Consider fish living in lakes in caves. They have lost their eyes because they don't need them anymore - there is no light to see anything, so it's a waste of resources to grow and develop eyes and the ability to process visual information. They have lost relatively complex organs and much of the neural material needed to process the information those organs would have gathered - so you could argue that this is a decrease in complexity.

 

The point of the issue of "progress" is that it implies that certain traits are better than all other traits in any environment. And this is simply untrue. No trait is optimally adaptive in all environments. Eyes are great when there is light to see by. They are useless energy sinks where there is no light.

 

The difference has to do when the gene is being expressed.
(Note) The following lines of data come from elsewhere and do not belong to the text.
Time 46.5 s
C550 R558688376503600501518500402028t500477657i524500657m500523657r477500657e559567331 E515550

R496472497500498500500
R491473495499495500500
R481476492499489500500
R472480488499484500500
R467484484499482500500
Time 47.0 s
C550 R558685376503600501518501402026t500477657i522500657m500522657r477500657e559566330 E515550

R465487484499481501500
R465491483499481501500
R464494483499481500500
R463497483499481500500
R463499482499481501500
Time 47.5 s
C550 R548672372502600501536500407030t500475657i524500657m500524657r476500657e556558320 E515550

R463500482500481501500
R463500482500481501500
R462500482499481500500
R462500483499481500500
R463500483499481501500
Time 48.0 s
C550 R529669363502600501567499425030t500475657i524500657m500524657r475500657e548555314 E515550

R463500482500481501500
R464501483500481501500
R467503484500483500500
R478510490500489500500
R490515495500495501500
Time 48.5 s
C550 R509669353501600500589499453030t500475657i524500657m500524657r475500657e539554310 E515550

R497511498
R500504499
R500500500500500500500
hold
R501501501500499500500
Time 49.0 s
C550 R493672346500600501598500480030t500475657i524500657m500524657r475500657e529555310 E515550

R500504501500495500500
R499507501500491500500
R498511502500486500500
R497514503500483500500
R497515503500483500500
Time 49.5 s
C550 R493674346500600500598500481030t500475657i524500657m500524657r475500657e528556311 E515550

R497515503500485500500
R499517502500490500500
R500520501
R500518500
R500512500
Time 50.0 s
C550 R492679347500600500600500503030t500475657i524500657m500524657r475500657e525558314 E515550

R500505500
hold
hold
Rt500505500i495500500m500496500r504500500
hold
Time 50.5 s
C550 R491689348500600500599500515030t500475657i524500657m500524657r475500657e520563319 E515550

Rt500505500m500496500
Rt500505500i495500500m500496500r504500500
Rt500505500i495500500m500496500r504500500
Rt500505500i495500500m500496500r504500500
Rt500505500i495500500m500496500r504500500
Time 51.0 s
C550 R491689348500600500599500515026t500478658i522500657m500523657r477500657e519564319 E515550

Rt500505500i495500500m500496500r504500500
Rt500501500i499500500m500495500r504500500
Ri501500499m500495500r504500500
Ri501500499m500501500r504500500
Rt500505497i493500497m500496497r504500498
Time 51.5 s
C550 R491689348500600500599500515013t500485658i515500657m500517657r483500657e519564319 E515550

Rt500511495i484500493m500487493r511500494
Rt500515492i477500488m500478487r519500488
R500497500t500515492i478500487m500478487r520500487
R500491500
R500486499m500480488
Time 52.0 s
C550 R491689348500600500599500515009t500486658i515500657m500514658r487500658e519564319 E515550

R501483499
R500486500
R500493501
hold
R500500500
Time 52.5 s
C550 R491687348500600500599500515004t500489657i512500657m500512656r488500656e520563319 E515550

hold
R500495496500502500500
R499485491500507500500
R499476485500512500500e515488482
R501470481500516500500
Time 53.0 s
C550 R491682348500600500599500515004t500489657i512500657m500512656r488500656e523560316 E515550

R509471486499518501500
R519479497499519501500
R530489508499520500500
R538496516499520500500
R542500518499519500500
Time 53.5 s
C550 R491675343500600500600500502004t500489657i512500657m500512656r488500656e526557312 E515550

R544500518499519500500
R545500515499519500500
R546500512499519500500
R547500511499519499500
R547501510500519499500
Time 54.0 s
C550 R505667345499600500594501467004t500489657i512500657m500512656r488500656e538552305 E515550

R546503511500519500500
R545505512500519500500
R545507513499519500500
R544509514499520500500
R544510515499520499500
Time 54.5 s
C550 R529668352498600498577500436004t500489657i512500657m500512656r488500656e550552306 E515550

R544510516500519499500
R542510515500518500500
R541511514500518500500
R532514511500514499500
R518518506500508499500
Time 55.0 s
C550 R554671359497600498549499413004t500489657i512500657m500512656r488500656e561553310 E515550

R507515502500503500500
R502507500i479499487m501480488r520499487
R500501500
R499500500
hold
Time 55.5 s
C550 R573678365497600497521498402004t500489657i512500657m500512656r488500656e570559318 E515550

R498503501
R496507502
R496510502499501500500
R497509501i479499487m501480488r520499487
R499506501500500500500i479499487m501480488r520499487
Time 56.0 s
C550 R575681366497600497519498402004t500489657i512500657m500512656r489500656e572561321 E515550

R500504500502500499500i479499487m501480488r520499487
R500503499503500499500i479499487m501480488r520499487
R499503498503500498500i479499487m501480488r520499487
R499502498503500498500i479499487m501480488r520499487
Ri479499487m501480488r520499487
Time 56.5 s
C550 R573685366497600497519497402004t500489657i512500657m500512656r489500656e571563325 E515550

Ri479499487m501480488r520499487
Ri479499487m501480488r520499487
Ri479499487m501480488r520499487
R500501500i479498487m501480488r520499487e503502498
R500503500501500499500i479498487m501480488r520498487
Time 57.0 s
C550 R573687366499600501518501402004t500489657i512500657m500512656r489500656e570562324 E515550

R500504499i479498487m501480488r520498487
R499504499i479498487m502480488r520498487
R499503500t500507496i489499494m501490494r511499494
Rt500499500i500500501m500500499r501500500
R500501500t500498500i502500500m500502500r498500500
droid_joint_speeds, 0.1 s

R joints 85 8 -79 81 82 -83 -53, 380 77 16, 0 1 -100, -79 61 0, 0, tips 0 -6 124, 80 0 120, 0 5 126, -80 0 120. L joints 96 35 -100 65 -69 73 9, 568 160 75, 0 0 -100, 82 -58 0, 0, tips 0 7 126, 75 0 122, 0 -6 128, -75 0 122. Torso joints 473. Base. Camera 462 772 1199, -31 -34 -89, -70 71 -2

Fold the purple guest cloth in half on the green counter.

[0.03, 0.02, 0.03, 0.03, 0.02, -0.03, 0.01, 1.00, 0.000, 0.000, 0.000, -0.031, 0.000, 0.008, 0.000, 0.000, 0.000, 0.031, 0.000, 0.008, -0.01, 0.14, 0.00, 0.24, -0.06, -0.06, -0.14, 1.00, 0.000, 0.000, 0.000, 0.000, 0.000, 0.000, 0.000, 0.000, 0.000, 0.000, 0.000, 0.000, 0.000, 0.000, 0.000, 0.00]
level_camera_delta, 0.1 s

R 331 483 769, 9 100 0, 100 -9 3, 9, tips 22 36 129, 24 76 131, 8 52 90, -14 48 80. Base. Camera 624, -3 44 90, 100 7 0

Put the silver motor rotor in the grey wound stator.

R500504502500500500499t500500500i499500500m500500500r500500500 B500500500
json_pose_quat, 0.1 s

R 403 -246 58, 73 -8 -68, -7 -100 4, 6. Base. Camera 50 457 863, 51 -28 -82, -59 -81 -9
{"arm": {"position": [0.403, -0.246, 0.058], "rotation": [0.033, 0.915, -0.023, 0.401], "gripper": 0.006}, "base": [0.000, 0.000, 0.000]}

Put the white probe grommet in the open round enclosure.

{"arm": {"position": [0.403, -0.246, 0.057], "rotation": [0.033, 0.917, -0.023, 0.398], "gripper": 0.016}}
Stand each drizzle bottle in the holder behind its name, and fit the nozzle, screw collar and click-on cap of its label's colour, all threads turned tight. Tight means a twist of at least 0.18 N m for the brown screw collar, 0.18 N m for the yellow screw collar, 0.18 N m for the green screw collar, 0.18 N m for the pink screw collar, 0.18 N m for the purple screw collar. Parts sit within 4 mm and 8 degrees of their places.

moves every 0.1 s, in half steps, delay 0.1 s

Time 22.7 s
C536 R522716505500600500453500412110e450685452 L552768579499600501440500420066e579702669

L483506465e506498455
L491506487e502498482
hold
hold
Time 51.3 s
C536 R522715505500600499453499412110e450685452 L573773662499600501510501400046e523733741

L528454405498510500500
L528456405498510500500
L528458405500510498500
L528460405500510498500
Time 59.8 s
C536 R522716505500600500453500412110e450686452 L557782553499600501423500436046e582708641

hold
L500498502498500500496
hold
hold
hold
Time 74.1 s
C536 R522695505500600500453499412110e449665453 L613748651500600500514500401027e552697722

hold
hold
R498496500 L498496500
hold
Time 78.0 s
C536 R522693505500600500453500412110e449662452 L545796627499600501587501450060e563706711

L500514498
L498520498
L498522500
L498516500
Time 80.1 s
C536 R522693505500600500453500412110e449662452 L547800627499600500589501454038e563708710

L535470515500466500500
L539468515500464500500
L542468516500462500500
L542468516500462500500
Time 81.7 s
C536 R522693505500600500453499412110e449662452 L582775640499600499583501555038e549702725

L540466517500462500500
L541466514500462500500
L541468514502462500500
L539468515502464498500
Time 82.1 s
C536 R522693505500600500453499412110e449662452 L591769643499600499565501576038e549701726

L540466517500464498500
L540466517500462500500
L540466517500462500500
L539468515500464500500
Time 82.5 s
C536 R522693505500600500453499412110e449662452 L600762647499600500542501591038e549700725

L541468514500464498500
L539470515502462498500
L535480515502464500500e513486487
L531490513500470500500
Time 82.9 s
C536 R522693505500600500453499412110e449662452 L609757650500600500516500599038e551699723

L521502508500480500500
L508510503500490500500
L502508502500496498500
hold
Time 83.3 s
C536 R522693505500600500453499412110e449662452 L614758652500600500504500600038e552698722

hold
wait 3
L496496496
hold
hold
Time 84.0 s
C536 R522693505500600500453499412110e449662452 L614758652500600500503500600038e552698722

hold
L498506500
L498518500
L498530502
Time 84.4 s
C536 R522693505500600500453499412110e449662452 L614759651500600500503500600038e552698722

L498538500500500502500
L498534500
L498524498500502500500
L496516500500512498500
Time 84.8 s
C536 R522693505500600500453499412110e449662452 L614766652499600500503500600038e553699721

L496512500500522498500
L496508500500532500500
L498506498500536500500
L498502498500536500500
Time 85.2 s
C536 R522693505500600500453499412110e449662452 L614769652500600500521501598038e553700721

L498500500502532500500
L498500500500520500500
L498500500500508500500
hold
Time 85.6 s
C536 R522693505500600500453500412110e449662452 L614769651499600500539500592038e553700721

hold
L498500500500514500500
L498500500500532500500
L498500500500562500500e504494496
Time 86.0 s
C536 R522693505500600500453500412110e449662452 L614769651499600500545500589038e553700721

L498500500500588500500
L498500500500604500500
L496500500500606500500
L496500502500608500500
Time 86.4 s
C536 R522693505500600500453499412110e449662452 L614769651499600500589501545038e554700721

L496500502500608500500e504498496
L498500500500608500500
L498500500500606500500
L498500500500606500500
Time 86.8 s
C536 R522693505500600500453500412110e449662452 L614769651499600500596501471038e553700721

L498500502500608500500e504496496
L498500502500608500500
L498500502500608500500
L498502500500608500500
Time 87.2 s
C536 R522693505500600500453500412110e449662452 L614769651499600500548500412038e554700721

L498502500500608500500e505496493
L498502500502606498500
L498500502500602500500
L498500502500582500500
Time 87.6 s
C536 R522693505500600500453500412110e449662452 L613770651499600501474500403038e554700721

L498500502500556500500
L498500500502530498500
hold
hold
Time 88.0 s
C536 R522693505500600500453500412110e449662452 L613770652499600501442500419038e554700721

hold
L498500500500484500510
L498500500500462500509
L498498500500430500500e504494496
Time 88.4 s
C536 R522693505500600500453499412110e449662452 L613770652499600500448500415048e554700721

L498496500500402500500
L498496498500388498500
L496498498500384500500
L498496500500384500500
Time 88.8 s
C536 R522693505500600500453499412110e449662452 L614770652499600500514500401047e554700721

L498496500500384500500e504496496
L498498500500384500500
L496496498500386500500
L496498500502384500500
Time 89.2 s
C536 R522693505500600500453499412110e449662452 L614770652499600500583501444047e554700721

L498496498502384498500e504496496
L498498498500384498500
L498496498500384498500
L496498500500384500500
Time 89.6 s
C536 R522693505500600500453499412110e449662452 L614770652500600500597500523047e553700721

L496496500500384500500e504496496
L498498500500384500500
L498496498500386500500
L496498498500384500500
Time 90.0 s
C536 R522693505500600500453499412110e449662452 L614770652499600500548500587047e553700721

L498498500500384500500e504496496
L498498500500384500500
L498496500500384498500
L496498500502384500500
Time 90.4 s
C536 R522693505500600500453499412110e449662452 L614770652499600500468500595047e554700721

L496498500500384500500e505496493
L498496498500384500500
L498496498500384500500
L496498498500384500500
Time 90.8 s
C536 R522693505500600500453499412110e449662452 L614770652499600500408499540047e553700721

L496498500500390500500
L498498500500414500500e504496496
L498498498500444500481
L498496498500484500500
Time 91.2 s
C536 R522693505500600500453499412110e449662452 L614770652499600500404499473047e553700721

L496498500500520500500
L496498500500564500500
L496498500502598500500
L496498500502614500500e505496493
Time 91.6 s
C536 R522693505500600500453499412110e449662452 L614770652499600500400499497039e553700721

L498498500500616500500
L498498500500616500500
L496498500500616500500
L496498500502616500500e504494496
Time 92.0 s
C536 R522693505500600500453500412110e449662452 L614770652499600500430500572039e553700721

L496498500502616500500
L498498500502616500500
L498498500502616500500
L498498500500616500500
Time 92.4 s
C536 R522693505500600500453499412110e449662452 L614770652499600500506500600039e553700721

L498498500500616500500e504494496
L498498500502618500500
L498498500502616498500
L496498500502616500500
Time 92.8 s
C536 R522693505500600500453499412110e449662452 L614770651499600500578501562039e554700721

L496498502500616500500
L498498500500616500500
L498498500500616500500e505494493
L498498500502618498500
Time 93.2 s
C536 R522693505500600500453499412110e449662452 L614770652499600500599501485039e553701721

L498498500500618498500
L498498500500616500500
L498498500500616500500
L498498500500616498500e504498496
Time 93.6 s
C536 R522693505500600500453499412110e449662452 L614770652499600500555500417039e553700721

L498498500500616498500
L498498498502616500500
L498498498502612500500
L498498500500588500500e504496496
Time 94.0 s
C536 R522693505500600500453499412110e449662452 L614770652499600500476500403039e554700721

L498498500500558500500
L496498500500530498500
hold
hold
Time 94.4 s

If the multicellular occurs earlier for the same critter it is a base genetic effect that forms a platform onto which a wide range of change build. They can both be vertical, but one will take a bigger step and provide a larger platform for lateral change.

 

It sounds to me like you're trying to draw a line between the evolution of new species, in other words speciation, and the evolution of within-species variation. The only real biological difference between these two is that in the first case you have two or more populations that do not transfer genes between them, and in the second you have gene transfer between all the populations in question. Other than that there is no difference between the mechanisms you are trying to differentiate. Even the differences I described above will no longer apply if you have one population slowly evolving new traits to the point where we humans might decide they have become different enough to warrant naming them a new species. But it would be an arbitrary designation. As are the designations you're trying to draw.